The Squadron was the first in the RAF to have a German exchange officer, and friendly and useful exchange visits were made between Abingdon and Alhorn, his and his successor’s home base  In August 1969, the Squadron first became involved in Northern Island – in particular to provide troop and VIP transport from UK.
On 13 October 1969, the Squadron was presented with its Standard by HM King Olav of Norway in commemoration of the Squadron’s operation with Hurricanes in Norway in 1940. See separate post.
In September 1970, the Squadron moved to RAF Thorney Island and began a period of extended world-wide activity See separate posts to view Squadron Scrapbooks from this period.  It took part in the large Far East reinforcement exercise, Bersatu Pradu. In September 1971 it began a 2-aircraft  detachment at RAF Masirah (and added SAR to its many roles); the initial aircraft came from No 84 Squadron in Muharraq. The detachments were a significant part of the life as a 46 Squadron aircrew member. Almost all aircrew made at least one 3 month detachment and some even did three. The Masirah  Radio Station featured a very popular Brown Banana Show hosted by 46 personnel. Its title theme was, appropriately, “Little Arrows”.
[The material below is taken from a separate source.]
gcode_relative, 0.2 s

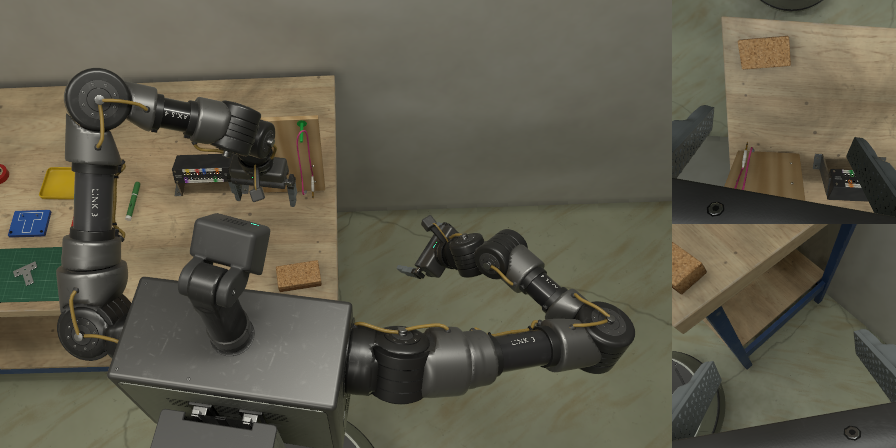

In November 1971 and February 1972, the Squadron took part in Exercise Cold Stream with the Italian Air Force at Pisa, and in Exercise sun Pirate in Puerto Rico, respectively.  Twice a year the Squadron took part in Exercise Macdrop at RAF Machrihanish, in which Andovers were employed on para dropping with Commandos, the Paratroopers Regiment, and SAS.  In January 1974, and again in December the Squadron sent aircraft to support the Royal Engineers in Exercise Mirza, 4 month civil aid programmes whose main task was the construction of bridges in the Sudan.
Finally, the Defence Review in March 1975 announced the impending closure of RAF Thorney Island and the disbandment of the Squadron, and there followed an immediate reduction in the number of aircraft and a drastic reduction in flying hours.  On 31 August 1975 the Standard was laid up in Chichester Cathedral and the Squadron disbanded.